E eis, afinal, como se pode explicar por aí o preconceito das pessoas da cidade contra os gêneros de música que se englobam sob o título genérico de "sertanejos": é que, como os chamados horários nobres só transmitem a música da moda, geralmente internacionalmente, aquelas que falam a linguagem do homem das áreas rurais passam automaticamente a ser julgadas músicas que "não estão com nada", ou "não têm nada a ver". Isso, naturalmente, constitui um grande erro. Um erro que geralmente leva pessoas que se acham culturalmente superiores à gente do interior à enorme contradição de gostar do som country (o som dos caipiras norte-americanos que não entendem, por ser cantado em inglês), e a desprezar as toadas e modas-de-viola, que falam de tantas coisas que deveriam conhecer.
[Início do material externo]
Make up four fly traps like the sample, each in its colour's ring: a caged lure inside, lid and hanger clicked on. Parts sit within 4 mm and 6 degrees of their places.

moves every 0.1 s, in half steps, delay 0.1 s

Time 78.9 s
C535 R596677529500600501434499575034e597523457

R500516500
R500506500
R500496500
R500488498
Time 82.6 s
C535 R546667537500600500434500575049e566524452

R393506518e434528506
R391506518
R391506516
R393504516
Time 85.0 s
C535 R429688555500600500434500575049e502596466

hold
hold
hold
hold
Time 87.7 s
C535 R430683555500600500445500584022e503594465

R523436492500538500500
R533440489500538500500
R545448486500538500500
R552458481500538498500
No fundo, o raciocínio que conduz essas pessoas das grandes cidades a desprezar o que chamam de "música caipira" é mais ou menos o seguinte: caipira é gente de áreas subdesenvolvidas, logo sua cultura e sua música são subdesenvolvidas. Ora, quando se recorda que todos os sons da chamada música sertaneja da região Centro-Sul partem da viola, basta ouvir o especialista nesse instrumento Renato Andrade para se comprovar o engano. Isto porque, com uma viola de dez cordas nas mãos, Renato Andrade já demonstrou em seus discos ser esse instrumento um dos mais ricos de possibilidades sonoras do mundo, pois pode produzir desde sons harmônicos, até sons que se aparentam com os da harpa de concerto, da guitarra portuguesa, do bandolim e do próprio cravo. O que, aliás, confere à sonoridade das músicas à base de viola uma ponte com a música de Bach, fato por sinal já demonstrado com a transposição de peças desse grande compositor universal para viola caipira pelo professor Teodoro Nogueira.
De qualquer forma, o que ninguém hoje pode duvidar é que, menos de um século após a figura do coronel caipira ter subido ao palco do teatro musicado, no Rio de Janeiro, para fazer rir o pretensioso público da então capital do país, a música da área rural — falsificada ou não — ganhou um espaço no mercado do disco brasileiro. Um espaço que, no momento, mesmo as gravadoras multinacionais são obrigadas a admitir — embora às vezes sob a forma aviltada do "breganejo" -, confirmando uma imagem da realidade da música popular brasileira gravada em discos, que o humorista e compositor Arioswaldo Pires, o Capitão Furtado, gostava sempre de repetir:
"Uma gravadora, no Brasil, é como uma casa que tem na frente um belo jardim — o da música estrangeira e da nacional produzida por esses moços universitários — mas no fundo tem uma roça cultivada com muito cuidado para manter a tal fachada e o tal jardim".
Artigo: "Música sertaneja é esse negócio" de José Ramos Tinhorão. In: Cultura Popular: Temas e Questões, Editora 34, 2ª Edição, 2006.